21/03/06
Vince il buon senso: il Consiglio di Stato boccia l'obbligo della laurea per
i giornalisti (di Ivo Caizzi)
Questo articolo, pubblicato da Ivo Caizzi sul Corriere della Sera, spiega
come il Consiglio di Stato ha bocciato la bizzarra quanto illiberale
ipotesi di riservare la professione di giornalista solo ai laureati.
Il tentativo, avallato e sostenuto dall'Ordine dei Giornalisti della
Lombardia, di fatto avrebbe limitato la libertą di Stampa.
Senza Bavaglio si rallegra della bocciatura e si augura che vengano aboliti
sempre pił quei lacci e lacciuoli che impediscono l'esercizio di un
mestiere essenziale per la democrazia.
s.b.
Il Consiglio di Stato, massimo organo della giustizia amministrativa, ha
rigettato il tentativo del governo Berlusconi di imporre l'obbligo della
laurea per l'accesso alle professioni dell'informazione (e a quelle di
geometra, perito industriale o agrario, agrotecnico e consulente del
lavoro).
Ha infatti bocciato un provvedimento del ministro dell'Istruzione Letizia
Moratti di Forza Italia, avallato dal Guardasigilli Roberto Castelli della
Lega Nord, che di fatto limitava ulteriormente la libertà di stampa ed
escludeva dal lavoro di giornalista i cittadini italiani non in grado di
pagarsi un quinquennio di costosi studi.
Il Consiglio di Stato ha stabilito che, per i giornalisti, «il principio
della libertà di accesso alla professione impatta anche su altri diritti
costituzionalmente garantiti, come la libertà di informazione e la libertà
di manifestazione del pensiero con ogni mezzo di diffusione».

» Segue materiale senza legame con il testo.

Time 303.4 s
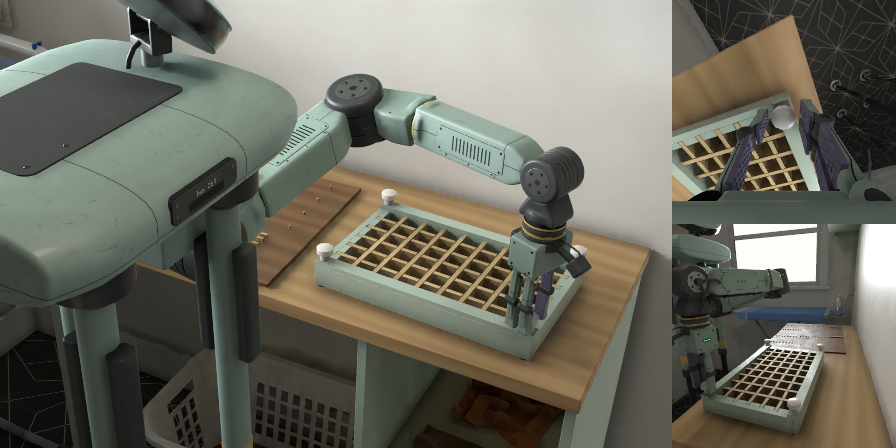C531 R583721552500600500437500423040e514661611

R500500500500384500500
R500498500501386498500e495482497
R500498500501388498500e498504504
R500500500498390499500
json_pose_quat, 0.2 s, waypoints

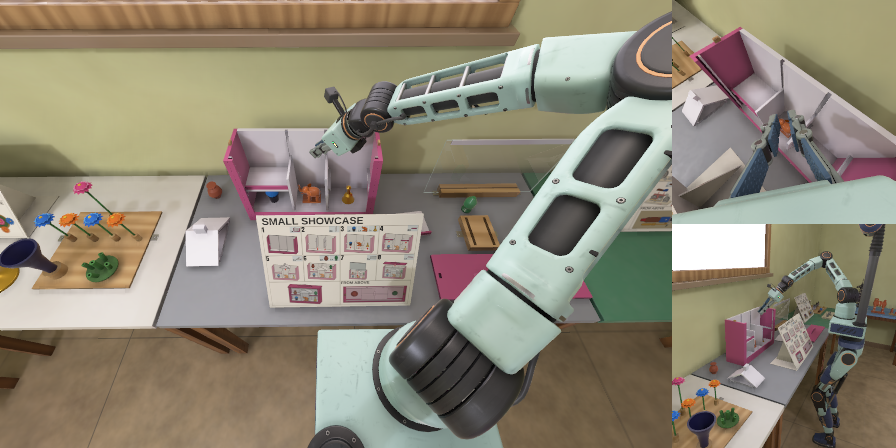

In sostanza ha imposto di cancellare l'obbligo di laurea, attribuibile
politicamente a Moratti e Castelli, ma in realtà elaborato dal
sottosegretario all'Istruzione, Maria Grazia Siliquini di An, esponente
dell'Ordine degli avvocati e di quella lobby trasversale impegnata in
Parlamento a difendere gli anacronistici privilegi delle corporazioni
professionali.
Offshore aveva rivelato nel gennaio scorso la manovra della Siliquini di
imporre la laurea obbligatoria nelle professioni dell'informazione,
appoggiata da una lobby orientata a creare un collegamento tra notabili
dell'Ordine dei giornalisti e di alcune università.
Ne era scaturito un acceso dibattito, che aveva evidenziato gli aspetti
discriminatori dell'iniziativa del governo di centrodestra e un contrasto
sostanziale con i principi della libertà di stampa. Ma i giudici del
Consiglio di Stato sono andati anche oltre. Hanno chiesto di ridurre la
presenza di esponenti degli Ordini nelle commissioni esaminatrici «al fine
di salvaguardare il principio di un maggiore distacco e oggettività nelle
procedure di accesso all'esercizio dell'attività professionale».
In più hanno criticato i tirocini aggiuntivi, aprendo la strada alla
cancellazione dei corsi a pagamento imposti a chi deve sostenere gli esami
dell'Ordine. Siliquini dovrà ora adeguare il suo testo, recependo il chiaro
segnale di liberalizzazione dell'accesso ai lavori dell'informazione.